Now, a decade later, we have a real crisis within our country, because we are developing a separate military class poorly integrated into the society as a whole. We have two unpopular and controversial wars that few want to risk their lives for, and no one is required to. Lack of an adequate number of recruits and the need for the skills servicemembers have developed results in pressure (and enticement) to re-enlist. Thus the same people go off to war again and again--some now leaving on their fifth long deployment in ten years.  Most of us are aware of their existence only when we see the faces of the dead on the news. They’re not from our neighborhood, for the most part. For many of us, it’s rare to see anyone from our town or even our state. They serve so we don’t have to, and we don’t know them at all.

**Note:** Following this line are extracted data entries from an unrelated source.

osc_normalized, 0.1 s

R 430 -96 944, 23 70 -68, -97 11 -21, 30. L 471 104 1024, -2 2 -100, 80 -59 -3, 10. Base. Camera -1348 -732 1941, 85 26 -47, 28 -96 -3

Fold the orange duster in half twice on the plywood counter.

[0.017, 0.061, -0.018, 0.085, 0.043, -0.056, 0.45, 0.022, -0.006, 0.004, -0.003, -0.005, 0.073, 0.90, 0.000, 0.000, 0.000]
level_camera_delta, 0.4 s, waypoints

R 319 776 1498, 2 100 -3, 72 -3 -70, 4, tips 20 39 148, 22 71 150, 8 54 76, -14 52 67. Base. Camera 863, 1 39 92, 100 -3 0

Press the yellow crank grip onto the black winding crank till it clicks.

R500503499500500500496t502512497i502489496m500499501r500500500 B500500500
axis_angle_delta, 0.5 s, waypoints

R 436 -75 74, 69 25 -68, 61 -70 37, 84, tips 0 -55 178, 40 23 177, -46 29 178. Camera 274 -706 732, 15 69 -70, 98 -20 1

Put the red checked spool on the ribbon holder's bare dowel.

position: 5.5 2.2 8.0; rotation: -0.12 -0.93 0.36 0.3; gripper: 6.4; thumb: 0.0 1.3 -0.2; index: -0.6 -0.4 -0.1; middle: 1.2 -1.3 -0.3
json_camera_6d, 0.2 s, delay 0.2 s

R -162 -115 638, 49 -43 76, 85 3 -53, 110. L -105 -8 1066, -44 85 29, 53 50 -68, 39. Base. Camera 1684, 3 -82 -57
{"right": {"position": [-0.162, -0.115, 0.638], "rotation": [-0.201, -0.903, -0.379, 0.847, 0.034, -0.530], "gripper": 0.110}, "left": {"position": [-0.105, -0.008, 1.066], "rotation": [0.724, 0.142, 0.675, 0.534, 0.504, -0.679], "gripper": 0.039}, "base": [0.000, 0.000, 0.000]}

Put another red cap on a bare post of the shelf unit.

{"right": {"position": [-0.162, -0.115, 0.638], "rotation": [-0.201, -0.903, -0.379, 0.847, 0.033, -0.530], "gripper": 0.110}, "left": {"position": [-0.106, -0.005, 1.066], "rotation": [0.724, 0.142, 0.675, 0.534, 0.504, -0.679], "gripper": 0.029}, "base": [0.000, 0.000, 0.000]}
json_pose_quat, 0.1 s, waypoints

 We have a military made up largely of young people, many of them parents. Their families suffer enormous stress as a result of nearly continuous deployment.  Mental health problems are growing among children whose father or mother are chronically absent under frightening and dangerous conditions. Parenting deteriorates with chronic stress, and children are more likely to be neglected or abused. Children fall behind or are poorly integrated into schools when they attend one or more different schools a year. When deployed parents return they are often not the same person who left as a result of physical or psychological injuries, and even in the best of situations, reentry into marriage and family is stressful and often destabilizing. Many returning servicemembers will not seek help if they need it for PTSD or other mental problems, and they may self-treat with drugs, vent through acts of domestic violence, or withdraw from their loved ones.  Many children will live out the remainder of their years at home in these stressful situations.
 The military is a steady job with benefits in a time of frightening unemployment and shrinking educational options. Many servicemembers join for this reason, and once in, many re-enlist because the bonus looks good and their prospects on the outside do not. Indeed the military has been and will continue to be the best option for many young men and women. Some will decide on military careers, and others will count the days from the moment they first don their uniform. It’s always been that way. 
 It takes effort to remain in compassionate, caring community with people we do not know, and military families will remain resilient whether or not we demonstrate our concern.  The question is if we want to be a nation that feels invested in our military--and each one of its members--as a force that serves our common good, even when we don’t agree about what that is.  Or do we prefer to have a separate and invisible class who goes to war when they are told to, by a government confident we won’t feel sufficiently impacted to raise much of a fuss?